Title: Bottle guide and fill seal structure for bottle filling machine

Description:
BACKGROUND OF THE INVENTION 
     1. Field 
     This invention relates to necked container filling machines principally those of the carousel type, and particularly concerns a unique fluid sealing device having unique bottle guide and fill seal means for use on such machines. 
     2. Prior Art 
     Conventional fluid filling machines such as are used for filling beer or soft drink bottles typically are constructed to provide multiple filling stations which move along in a continuous conveyor-like manner, e.g., in a circle, and while so moving, progressively perform various operations leading to filling of the bottles.
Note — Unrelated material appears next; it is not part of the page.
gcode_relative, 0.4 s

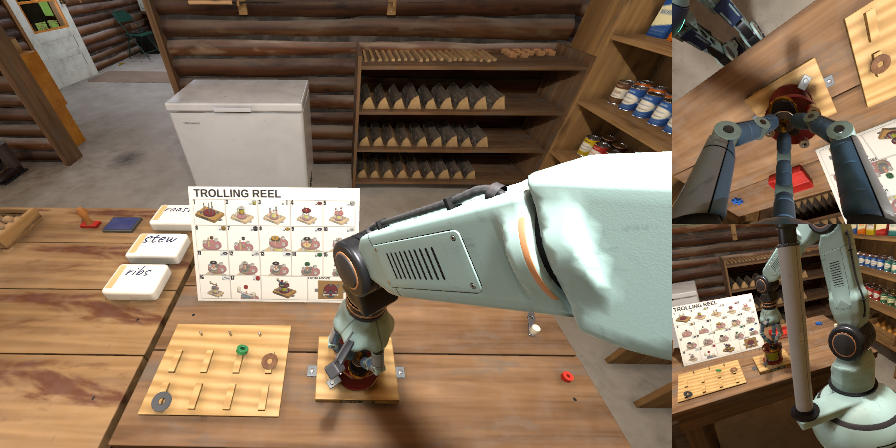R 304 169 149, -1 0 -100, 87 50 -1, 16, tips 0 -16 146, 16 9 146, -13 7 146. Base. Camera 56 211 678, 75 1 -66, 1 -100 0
With such machines, conveyor systems are provided for bringing empty bottles to the machines and for removing filled bottles therefrom. 
     Typical of such filling machines is the carousel type shown and described in detail in the service manual entitled EUROSTAR BOTTLE FILLER, SERVICE MANUAL, Copyright 1980 TECHNAPAC, Inc., The Barry-Wehmiller Company, 318 pages, and particularly on pages 1- 1, 1-2, and 2-1 thru 2-14 thereof, which manual is hereby incorporated herein in its entirety. 
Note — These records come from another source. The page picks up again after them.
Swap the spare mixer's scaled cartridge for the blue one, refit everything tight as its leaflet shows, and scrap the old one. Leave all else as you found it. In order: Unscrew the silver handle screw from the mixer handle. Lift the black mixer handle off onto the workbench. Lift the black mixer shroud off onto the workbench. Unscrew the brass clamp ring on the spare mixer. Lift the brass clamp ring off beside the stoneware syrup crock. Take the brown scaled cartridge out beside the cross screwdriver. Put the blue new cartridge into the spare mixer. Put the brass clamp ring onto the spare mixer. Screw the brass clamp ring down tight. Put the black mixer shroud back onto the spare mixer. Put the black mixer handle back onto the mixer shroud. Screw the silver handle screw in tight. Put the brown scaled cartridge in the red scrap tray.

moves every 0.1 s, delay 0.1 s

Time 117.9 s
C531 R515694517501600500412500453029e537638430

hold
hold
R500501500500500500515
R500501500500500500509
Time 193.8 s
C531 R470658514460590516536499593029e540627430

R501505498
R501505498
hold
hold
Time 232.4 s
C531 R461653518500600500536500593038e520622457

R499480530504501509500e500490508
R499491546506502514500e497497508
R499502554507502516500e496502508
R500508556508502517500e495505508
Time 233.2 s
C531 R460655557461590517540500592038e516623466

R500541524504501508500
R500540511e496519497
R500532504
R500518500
     For further background information, the progressive operations of such machines as described above, are shown in schematic form in FIGS. 1 and 2 herein marked Prior Art, and with the operations approximately delineated by position and numbered progressively Op. #1-Op. #5. In FIG. 2, the circular or rotational actions of the machine of FIG. 1 are depicted in linear form for clarification. 
     In these figures Op. #1 brings the bottles 10 to Op. #2 in feed star wheel A which moves the bottles in a circle toward the tangential junction area B of star wheel A and in registry with the moving bottle supports or pads C (only one shown in dotted line) of the rotating carousel. After each bottle is positioned by star wheel A on a support C, the bottle is lifted vertically in Op. #3 by a support cylinder (e.g., air) and the bottle neck top D is engaged, captured and sealed at J by a centering cup E shown in simplistic form. Referring to FIG. 1, elevation of support C in Op. #4A, moves the bottle 10 and cup E upwardly to a point where a seal unit F in the centering cup is pressed against neck top D and a sealing surface G surrounding a fill port H on a filler bowl I on the machine. Typically at this stage (#4B) the air in the bottle is evacuated, and then pressure equalization in the bottle and fill bowl is performed at Op. #4C, and filling of the bottle takes place at Op. #4D. When the filling is completed, the support C is moved downwardly in Op. #5, typically by a cam ramp provided on a non-rotating structure of the machine and engageable with a cam follower on support C. With the bottle now in its retracted position, it is captured in another star wheel J tangentially of the carousel and moved onto further processing operations such as bottle snifting and capping. 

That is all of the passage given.